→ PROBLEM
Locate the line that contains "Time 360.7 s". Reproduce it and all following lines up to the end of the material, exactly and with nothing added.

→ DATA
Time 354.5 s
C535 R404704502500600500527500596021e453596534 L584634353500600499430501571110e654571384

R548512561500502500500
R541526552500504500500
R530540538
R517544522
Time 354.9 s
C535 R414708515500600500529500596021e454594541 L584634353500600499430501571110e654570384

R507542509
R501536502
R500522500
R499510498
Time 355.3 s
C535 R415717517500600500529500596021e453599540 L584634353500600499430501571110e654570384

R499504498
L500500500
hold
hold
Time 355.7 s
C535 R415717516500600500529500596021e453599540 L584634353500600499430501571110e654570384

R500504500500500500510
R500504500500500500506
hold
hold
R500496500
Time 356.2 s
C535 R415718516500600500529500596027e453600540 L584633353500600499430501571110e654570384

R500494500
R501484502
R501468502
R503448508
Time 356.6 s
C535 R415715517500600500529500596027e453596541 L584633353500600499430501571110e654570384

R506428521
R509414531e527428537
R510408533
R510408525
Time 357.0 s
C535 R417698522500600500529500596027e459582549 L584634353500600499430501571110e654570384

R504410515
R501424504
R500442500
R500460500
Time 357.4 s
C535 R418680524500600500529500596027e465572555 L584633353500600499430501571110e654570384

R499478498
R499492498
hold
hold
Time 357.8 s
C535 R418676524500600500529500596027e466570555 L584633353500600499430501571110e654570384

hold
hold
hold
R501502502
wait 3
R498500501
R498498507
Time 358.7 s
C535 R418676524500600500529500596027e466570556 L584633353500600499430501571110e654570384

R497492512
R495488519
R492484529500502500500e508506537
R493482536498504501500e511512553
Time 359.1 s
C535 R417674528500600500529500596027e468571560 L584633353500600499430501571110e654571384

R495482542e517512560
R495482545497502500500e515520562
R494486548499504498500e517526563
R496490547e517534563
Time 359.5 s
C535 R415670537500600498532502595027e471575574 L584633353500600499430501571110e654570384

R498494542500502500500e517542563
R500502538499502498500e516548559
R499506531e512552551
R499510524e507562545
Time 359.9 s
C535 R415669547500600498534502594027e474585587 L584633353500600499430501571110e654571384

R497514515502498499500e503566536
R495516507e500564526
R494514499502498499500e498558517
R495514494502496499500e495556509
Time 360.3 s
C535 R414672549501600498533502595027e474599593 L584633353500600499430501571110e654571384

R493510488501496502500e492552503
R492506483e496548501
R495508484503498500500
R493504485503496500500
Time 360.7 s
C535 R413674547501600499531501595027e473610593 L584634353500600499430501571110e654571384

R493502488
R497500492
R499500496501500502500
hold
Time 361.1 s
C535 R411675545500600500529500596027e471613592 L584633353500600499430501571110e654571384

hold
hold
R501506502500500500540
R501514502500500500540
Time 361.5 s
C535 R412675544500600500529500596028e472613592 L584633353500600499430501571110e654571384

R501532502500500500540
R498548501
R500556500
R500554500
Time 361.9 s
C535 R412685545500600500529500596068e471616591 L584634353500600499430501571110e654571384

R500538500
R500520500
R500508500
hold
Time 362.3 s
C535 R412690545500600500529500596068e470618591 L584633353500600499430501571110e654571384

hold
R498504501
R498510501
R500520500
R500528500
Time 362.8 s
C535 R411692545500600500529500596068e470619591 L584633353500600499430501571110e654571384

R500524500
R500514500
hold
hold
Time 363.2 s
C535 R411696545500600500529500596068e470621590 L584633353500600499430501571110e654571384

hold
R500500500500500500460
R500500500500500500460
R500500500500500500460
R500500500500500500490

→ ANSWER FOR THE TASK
Time 360.7 s
C535 R413674547501600499531501595027e473610593 L584634353500600499430501571110e654571384

R493502488
R497500492
R499500496501500502500
hold
Time 361.1 s
C535 R411675545500600500529500596027e471613592 L584633353500600499430501571110e654571384

hold
hold
R501506502500500500540
R501514502500500500540
Time 361.5 s
C535 R412675544500600500529500596028e472613592 L584633353500600499430501571110e654571384

R501532502500500500540
R498548501
R500556500
R500554500
Time 361.9 s
C535 R412685545500600500529500596068e471616591 L584634353500600499430501571110e654571384

R500538500
R500520500
R500508500
hold
Time 362.3 s
C535 R412690545500600500529500596068e470618591 L584633353500600499430501571110e654571384

hold
R498504501
R498510501
R500520500
R500528500
Time 362.8 s
C535 R411692545500600500529500596068e470619591 L584633353500600499430501571110e654571384

R500524500
R500514500
hold
hold
Time 363.2 s
C535 R411696545500600500529500596068e470621590 L584633353500600499430501571110e654571384

hold
R500500500500500500460
R500500500500500500460
R500500500500500500460
R500500500500500500490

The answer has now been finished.